The two rods shown in figure (28-E6) have identical geometrical dimensions. They are in contact with two heat baths at temperatures 100°C and 0°C. The temperature of the junction is 70°C. Find the temperature of the junction if the rods are interchanged.

Answer 1

As the rods are connected in series, the rate of flow of heat will be same in both the cases.

Case 1:
Rate of flow of heat is given by
$\frac{dQ}{dt}=\frac{KA∆T}{l}$
Rate of heat flow in rod P will be same as that in rod Q.

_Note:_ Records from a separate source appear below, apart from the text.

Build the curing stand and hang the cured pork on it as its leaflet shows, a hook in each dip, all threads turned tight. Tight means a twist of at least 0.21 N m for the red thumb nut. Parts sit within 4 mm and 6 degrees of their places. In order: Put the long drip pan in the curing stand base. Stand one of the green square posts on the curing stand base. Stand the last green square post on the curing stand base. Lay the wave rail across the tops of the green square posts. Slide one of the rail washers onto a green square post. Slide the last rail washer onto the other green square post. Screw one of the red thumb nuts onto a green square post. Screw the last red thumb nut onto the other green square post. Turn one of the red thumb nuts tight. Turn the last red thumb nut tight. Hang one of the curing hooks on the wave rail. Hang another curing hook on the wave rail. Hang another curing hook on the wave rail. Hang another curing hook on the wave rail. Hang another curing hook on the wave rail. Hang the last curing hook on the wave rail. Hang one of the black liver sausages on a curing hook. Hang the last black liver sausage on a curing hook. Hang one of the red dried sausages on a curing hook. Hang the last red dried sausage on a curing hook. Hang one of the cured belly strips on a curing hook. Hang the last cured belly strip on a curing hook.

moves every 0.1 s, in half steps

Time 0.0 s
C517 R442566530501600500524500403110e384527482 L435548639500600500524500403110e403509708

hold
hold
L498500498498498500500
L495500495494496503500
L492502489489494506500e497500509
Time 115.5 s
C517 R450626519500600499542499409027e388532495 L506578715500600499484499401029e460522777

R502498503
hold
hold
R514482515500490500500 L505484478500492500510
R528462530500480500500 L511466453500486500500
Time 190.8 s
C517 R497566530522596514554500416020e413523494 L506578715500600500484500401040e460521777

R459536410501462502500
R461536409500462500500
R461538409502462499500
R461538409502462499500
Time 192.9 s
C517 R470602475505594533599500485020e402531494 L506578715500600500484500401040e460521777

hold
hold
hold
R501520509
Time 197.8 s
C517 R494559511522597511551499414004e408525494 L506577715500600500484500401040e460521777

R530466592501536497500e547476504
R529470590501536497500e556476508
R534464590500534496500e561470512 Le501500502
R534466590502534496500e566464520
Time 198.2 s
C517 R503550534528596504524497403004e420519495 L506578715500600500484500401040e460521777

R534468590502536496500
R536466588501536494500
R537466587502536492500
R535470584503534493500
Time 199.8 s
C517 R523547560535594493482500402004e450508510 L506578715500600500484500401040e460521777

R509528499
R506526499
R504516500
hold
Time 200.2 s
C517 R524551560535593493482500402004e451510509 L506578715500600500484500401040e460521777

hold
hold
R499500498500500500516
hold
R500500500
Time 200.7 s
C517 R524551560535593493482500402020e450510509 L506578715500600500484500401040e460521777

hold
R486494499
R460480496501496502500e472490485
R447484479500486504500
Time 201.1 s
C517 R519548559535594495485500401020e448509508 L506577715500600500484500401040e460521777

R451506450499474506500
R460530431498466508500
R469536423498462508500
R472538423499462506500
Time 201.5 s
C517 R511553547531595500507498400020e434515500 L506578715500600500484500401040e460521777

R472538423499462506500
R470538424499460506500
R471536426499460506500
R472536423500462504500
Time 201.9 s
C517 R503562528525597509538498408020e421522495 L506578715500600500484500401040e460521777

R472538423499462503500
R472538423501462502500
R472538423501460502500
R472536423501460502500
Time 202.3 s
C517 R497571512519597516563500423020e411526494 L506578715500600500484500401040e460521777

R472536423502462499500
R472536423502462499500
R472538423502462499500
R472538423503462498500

$$\begin{gathered} \therefore \frac{K_{\mathrm{p}}\mathit{\times }A\mathit{\times }\left(100-70\right)}{l}=\frac{K_{\mathrm{Q}}\times A\times \left(70-0\right)}{l} \\ \Rightarrow 30K_{\mathrm{P}}\mathit{}=70K_{\mathrm{Q}} \\ \Rightarrow K_{\mathrm{Q}}=\frac{3}{7}{K}_{\mathrm{P}}......\left(\mathrm{i}\right) \end{gathered}$$

Case 2:
Again, the rate of flow of heat will be same in rod P and Q.

$$\begin{gathered} \therefore \frac{K_{\mathrm{Q}}\times A\times \left(100-\mathrm{T}\right)}{l}=\frac{K_{\mathrm{P}}\times A\times \left(\mathrm{T}-0\right)}{l} \\ 100K_{\mathrm{Q}}-K_{\mathrm{Q}}\mathrm{T}=K_{\mathrm{P}}\mathrm{T} \\ 100K_{\mathrm{Q}}-K_{\mathrm{Q}}T=\frac{70}{30}{K}_{\mathrm{Q}}T[\mathrm{using}(\mathrm{i}\left)\right] \\ 100-T=\frac{7}{3}T \\ 100=\frac{10}{3}T \\ \Rightarrow T=30°\mathrm{C} \end{gathered}$$